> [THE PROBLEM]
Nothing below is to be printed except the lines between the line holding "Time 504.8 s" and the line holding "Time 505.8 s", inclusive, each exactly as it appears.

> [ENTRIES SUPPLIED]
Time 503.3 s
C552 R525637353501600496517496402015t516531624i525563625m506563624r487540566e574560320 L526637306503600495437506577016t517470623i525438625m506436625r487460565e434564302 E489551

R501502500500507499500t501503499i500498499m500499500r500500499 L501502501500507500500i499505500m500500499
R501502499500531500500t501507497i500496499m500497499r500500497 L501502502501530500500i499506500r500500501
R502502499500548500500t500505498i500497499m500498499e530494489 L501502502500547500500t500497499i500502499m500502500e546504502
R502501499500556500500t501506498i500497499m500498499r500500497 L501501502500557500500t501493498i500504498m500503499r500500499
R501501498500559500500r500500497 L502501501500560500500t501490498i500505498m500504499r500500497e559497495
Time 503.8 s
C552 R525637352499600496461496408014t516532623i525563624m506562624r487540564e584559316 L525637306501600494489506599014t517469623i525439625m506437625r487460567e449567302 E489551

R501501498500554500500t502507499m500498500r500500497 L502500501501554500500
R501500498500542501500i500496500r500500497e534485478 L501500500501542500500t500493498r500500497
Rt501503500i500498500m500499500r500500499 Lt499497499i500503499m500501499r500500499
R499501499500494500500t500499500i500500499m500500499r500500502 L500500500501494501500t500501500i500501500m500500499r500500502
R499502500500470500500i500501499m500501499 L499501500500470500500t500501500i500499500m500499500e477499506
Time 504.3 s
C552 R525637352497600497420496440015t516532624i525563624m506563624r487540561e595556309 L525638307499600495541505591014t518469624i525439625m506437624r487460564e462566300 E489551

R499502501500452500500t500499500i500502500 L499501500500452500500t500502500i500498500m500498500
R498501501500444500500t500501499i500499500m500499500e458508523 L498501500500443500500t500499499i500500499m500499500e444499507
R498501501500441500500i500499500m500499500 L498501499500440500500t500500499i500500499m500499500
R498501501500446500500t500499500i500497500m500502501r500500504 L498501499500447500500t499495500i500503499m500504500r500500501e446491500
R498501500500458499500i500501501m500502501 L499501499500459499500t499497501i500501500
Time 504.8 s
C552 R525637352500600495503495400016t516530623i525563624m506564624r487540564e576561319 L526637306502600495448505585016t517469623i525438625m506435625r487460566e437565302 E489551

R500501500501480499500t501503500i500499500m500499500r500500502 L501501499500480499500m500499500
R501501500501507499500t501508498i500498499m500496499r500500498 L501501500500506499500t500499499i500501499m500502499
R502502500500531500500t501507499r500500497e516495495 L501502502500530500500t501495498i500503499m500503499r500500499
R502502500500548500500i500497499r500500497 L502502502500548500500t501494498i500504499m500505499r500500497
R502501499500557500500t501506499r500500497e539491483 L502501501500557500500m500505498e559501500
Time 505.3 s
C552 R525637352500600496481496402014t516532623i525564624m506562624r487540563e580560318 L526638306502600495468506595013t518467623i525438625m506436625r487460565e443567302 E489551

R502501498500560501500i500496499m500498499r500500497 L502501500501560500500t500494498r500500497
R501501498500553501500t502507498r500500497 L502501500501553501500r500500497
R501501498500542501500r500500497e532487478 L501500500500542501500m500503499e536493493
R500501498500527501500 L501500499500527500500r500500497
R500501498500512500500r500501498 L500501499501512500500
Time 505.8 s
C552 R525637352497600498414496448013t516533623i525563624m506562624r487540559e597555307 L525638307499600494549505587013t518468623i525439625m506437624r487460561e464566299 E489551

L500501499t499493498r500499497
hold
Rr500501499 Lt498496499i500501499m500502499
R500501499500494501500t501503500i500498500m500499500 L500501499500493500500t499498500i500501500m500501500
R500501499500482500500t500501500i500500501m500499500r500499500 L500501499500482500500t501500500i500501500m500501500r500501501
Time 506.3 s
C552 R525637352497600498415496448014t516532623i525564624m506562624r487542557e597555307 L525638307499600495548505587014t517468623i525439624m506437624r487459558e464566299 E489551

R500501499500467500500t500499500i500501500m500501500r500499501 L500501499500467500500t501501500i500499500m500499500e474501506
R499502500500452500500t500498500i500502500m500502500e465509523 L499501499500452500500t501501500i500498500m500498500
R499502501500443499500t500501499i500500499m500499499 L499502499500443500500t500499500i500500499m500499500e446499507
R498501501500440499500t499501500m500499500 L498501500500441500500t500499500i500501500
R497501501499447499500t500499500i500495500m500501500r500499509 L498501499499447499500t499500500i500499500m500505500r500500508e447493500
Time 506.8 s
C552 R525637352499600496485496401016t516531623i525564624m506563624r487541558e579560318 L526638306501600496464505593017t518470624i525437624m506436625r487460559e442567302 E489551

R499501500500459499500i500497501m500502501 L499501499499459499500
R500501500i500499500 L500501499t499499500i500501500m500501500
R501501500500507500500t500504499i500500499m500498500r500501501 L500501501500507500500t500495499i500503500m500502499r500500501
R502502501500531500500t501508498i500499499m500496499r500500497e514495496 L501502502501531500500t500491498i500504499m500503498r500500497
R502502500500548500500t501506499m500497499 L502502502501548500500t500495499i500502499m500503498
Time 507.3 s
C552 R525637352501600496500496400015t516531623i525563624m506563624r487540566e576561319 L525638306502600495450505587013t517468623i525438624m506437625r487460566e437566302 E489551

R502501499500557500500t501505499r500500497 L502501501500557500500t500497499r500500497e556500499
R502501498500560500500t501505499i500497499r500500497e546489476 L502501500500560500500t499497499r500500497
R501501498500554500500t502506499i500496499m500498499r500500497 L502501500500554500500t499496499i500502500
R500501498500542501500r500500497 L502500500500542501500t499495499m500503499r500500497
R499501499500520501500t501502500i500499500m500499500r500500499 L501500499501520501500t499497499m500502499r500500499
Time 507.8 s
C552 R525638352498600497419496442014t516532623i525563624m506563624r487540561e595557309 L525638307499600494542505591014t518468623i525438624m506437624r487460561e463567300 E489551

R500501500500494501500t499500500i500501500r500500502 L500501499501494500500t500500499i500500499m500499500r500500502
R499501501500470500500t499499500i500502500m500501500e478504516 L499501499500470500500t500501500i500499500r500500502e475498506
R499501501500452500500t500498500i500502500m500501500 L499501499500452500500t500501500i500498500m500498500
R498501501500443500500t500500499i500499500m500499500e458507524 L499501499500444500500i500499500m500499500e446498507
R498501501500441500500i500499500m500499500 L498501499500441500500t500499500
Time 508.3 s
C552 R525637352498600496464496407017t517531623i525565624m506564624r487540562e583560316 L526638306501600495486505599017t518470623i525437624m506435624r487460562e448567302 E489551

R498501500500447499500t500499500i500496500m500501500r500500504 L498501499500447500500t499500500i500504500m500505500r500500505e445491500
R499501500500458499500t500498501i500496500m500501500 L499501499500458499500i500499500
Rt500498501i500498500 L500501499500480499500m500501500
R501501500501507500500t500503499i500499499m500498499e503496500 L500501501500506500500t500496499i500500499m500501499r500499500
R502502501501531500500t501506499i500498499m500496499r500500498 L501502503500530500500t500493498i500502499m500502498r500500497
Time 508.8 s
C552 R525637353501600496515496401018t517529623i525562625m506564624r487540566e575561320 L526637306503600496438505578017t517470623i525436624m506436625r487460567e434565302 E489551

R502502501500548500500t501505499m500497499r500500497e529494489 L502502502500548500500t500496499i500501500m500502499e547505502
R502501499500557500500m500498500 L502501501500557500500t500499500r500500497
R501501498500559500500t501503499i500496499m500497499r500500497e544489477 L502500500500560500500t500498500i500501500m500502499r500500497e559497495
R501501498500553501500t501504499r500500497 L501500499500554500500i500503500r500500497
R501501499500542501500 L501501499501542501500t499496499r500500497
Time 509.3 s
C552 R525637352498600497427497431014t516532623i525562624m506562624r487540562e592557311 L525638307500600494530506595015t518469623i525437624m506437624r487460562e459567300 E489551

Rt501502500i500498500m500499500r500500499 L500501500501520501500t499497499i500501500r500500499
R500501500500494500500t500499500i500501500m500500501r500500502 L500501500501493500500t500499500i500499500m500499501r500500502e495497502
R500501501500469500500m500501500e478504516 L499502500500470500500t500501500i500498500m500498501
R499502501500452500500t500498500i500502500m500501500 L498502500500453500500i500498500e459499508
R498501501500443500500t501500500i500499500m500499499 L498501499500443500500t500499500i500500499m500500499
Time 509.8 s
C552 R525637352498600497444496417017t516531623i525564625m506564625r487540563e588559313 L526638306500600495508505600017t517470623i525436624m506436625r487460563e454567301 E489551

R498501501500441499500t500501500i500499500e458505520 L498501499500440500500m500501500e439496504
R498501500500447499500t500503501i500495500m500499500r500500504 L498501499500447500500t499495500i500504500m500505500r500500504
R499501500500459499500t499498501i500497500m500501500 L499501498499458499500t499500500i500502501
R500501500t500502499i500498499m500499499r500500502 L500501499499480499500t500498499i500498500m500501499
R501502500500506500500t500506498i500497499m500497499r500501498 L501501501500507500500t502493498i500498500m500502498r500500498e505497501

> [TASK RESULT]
Time 504.8 s
C552 R525637352500600495503495400016t516530623i525563624m506564624r487540564e576561319 L526637306502600495448505585016t517469623i525438625m506435625r487460566e437565302 E489551

R500501500501480499500t501503500i500499500m500499500r500500502 L501501499500480499500m500499500
R501501500501507499500t501508498i500498499m500496499r500500498 L501501500500506499500t500499499i500501499m500502499
R502502500500531500500t501507499r500500497e516495495 L501502502500530500500t501495498i500503499m500503499r500500499
R502502500500548500500i500497499r500500497 L502502502500548500500t501494498i500504499m500505499r500500497
R502501499500557500500t501506499r500500497e539491483 L502501501500557500500m500505498e559501500
Time 505.3 s
C552 R525637352500600496481496402014t516532623i525564624m506562624r487540563e580560318 L526638306502600495468506595013t518467623i525438625m506436625r487460565e443567302 E489551

R502501498500560501500i500496499m500498499r500500497 L502501500501560500500t500494498r500500497
R501501498500553501500t502507498r500500497 L502501500501553501500r500500497
R501501498500542501500r500500497e532487478 L501500500500542501500m500503499e536493493
R500501498500527501500 L501500499500527500500r500500497
R500501498500512500500r500501498 L500501499501512500500
Time 505.8 s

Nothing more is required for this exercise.